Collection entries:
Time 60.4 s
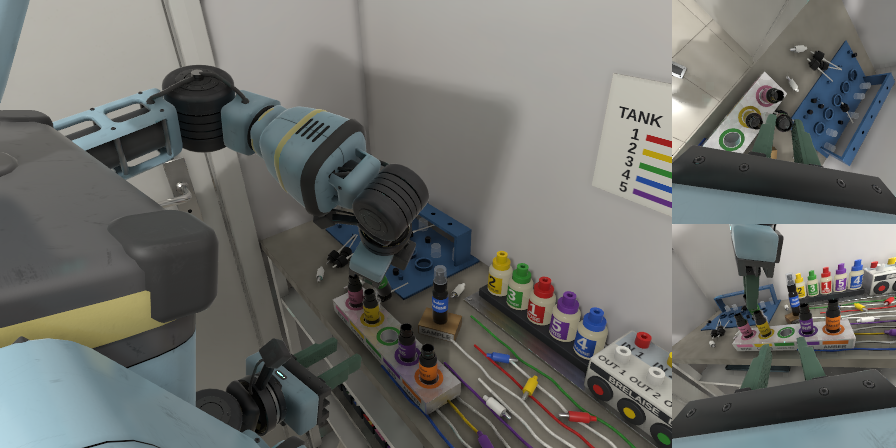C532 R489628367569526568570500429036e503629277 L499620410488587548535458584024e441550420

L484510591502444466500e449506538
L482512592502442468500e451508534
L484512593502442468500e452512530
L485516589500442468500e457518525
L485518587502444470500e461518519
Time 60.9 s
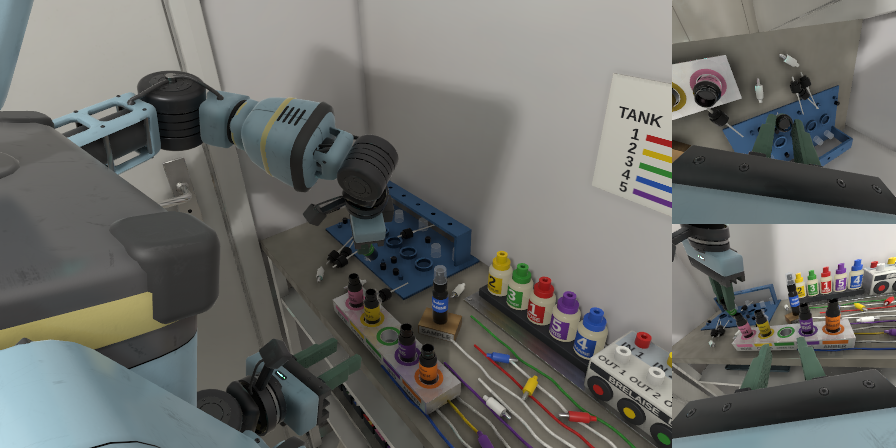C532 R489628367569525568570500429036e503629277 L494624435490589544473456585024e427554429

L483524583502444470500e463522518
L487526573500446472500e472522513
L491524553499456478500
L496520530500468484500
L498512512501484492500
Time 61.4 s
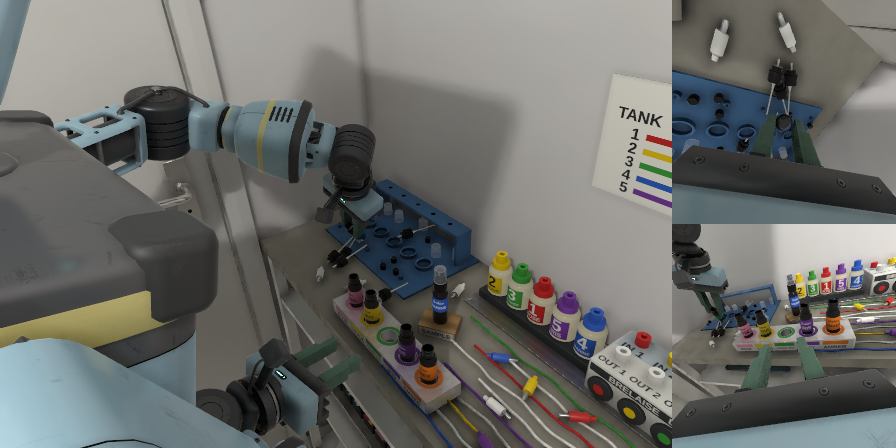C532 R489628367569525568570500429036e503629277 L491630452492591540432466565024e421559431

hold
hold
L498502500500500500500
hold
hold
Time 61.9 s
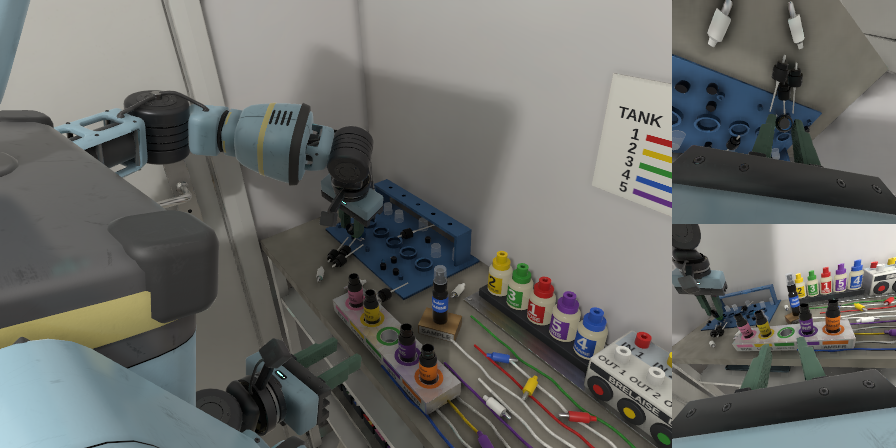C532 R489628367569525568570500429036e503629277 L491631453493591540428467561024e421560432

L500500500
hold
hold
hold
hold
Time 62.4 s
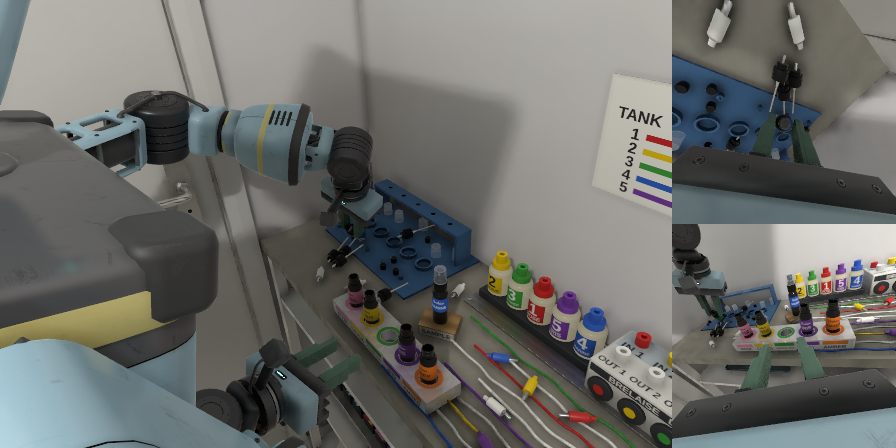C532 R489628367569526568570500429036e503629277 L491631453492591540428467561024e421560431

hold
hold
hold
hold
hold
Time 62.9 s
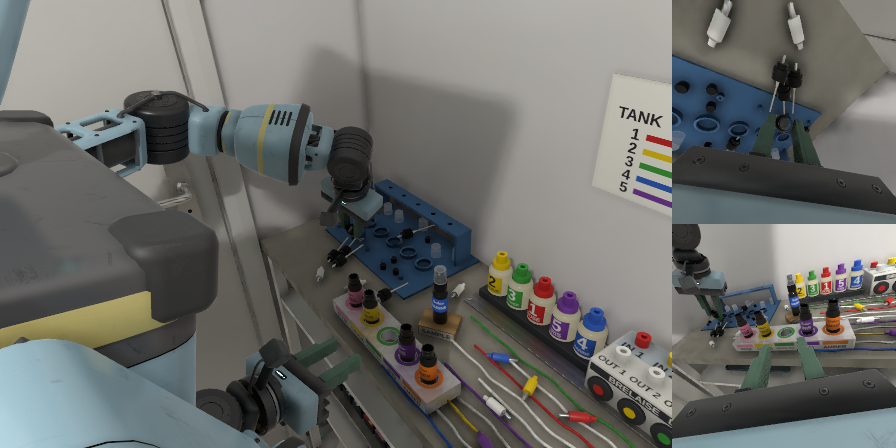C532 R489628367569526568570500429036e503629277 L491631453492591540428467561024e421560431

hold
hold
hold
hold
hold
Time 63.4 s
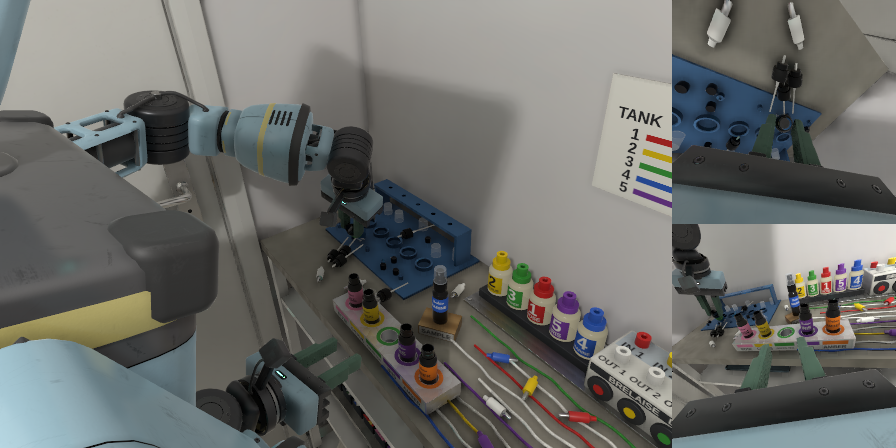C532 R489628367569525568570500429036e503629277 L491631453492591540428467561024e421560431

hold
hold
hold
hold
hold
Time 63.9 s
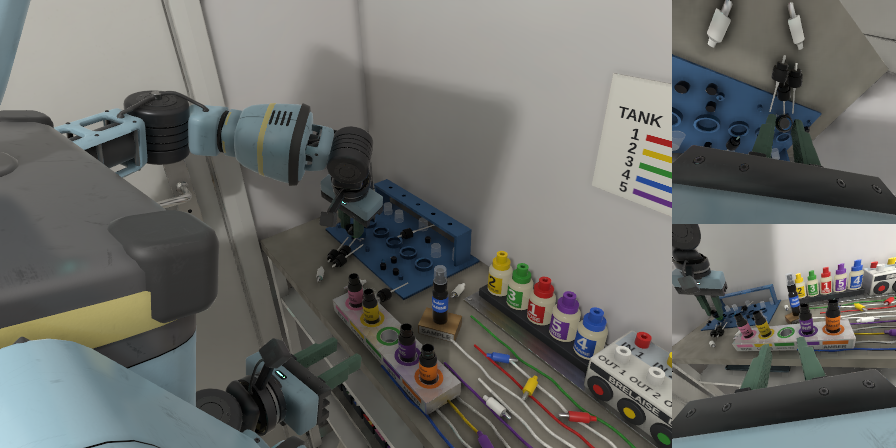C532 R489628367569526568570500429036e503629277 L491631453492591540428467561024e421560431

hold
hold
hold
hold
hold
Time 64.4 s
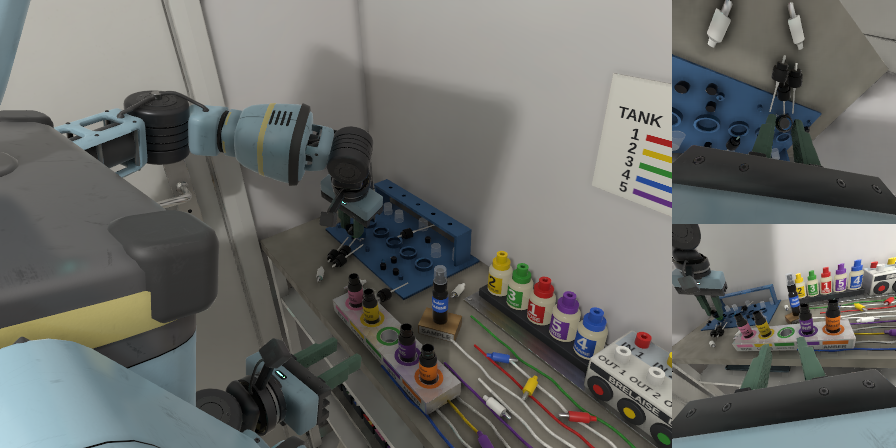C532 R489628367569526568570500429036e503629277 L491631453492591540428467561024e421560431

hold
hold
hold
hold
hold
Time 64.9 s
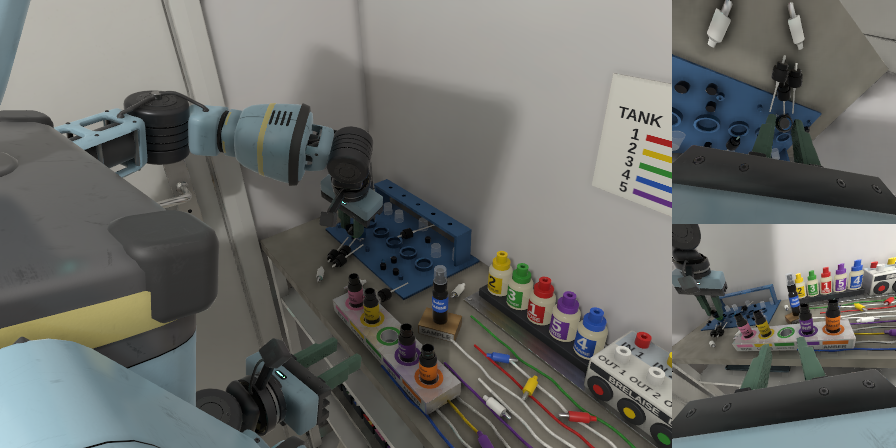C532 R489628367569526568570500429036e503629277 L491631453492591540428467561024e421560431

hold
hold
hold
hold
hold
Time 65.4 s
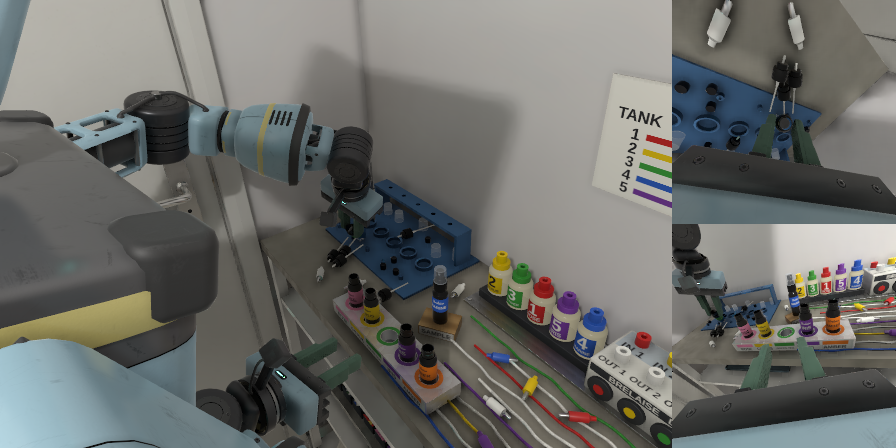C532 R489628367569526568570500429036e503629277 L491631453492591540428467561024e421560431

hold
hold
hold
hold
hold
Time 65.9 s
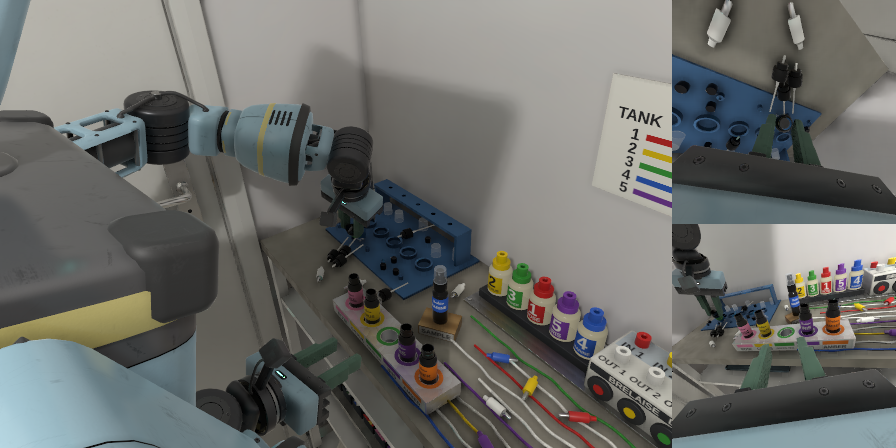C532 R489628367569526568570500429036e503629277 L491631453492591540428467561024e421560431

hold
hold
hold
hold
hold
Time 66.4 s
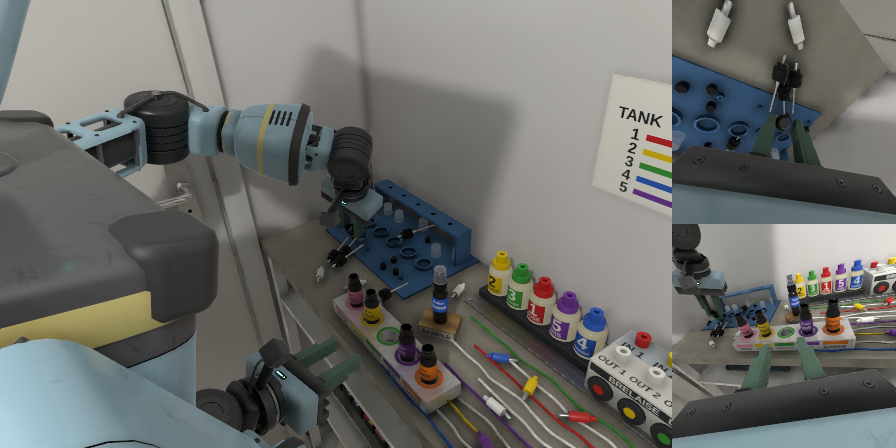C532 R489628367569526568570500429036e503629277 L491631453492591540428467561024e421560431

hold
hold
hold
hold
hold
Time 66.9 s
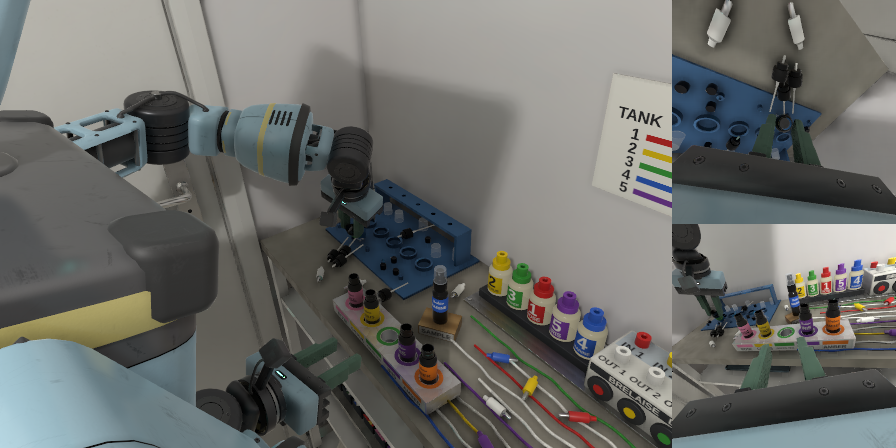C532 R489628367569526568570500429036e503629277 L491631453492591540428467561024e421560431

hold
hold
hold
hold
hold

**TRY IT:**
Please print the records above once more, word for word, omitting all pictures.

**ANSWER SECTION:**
Time 60.4 s
C532 R489628367569526568570500429036e503629277 L499620410488587548535458584024e441550420

L484510591502444466500e449506538
L482512592502442468500e451508534
L484512593502442468500e452512530
L485516589500442468500e457518525
L485518587502444470500e461518519
Time 60.9 s
C532 R489628367569525568570500429036e503629277 L494624435490589544473456585024e427554429

L483524583502444470500e463522518
L487526573500446472500e472522513
L491524553499456478500
L496520530500468484500
L498512512501484492500
Time 61.4 s
C532 R489628367569525568570500429036e503629277 L491630452492591540432466565024e421559431

hold
hold
L498502500500500500500
hold
hold
Time 61.9 s
C532 R489628367569525568570500429036e503629277 L491631453493591540428467561024e421560432

L500500500
hold
hold
hold
hold
Time 62.4 s
C532 R489628367569526568570500429036e503629277 L491631453492591540428467561024e421560431

hold
hold
hold
hold
hold
Time 62.9 s
C532 R489628367569526568570500429036e503629277 L491631453492591540428467561024e421560431

hold
hold
hold
hold
hold
Time 63.4 s
C532 R489628367569525568570500429036e503629277 L491631453492591540428467561024e421560431

hold
hold
hold
hold
hold
Time 63.9 s
C532 R489628367569526568570500429036e503629277 L491631453492591540428467561024e421560431

hold
hold
hold
hold
hold
Time 64.4 s
C532 R489628367569526568570500429036e503629277 L491631453492591540428467561024e421560431

hold
hold
hold
hold
hold
Time 64.9 s
C532 R489628367569526568570500429036e503629277 L491631453492591540428467561024e421560431

hold
hold
hold
hold
hold
Time 65.4 s
C532 R489628367569526568570500429036e503629277 L491631453492591540428467561024e421560431

hold
hold
hold
hold
hold
Time 65.9 s
C532 R489628367569526568570500429036e503629277 L491631453492591540428467561024e421560431

hold
hold
hold
hold
hold
Time 66.4 s
C532 R489628367569526568570500429036e503629277 L491631453492591540428467561024e421560431

hold
hold
hold
hold
hold
Time 66.9 s
C532 R489628367569526568570500429036e503629277 L491631453492591540428467561024e421560431

hold
hold
hold
hold
hold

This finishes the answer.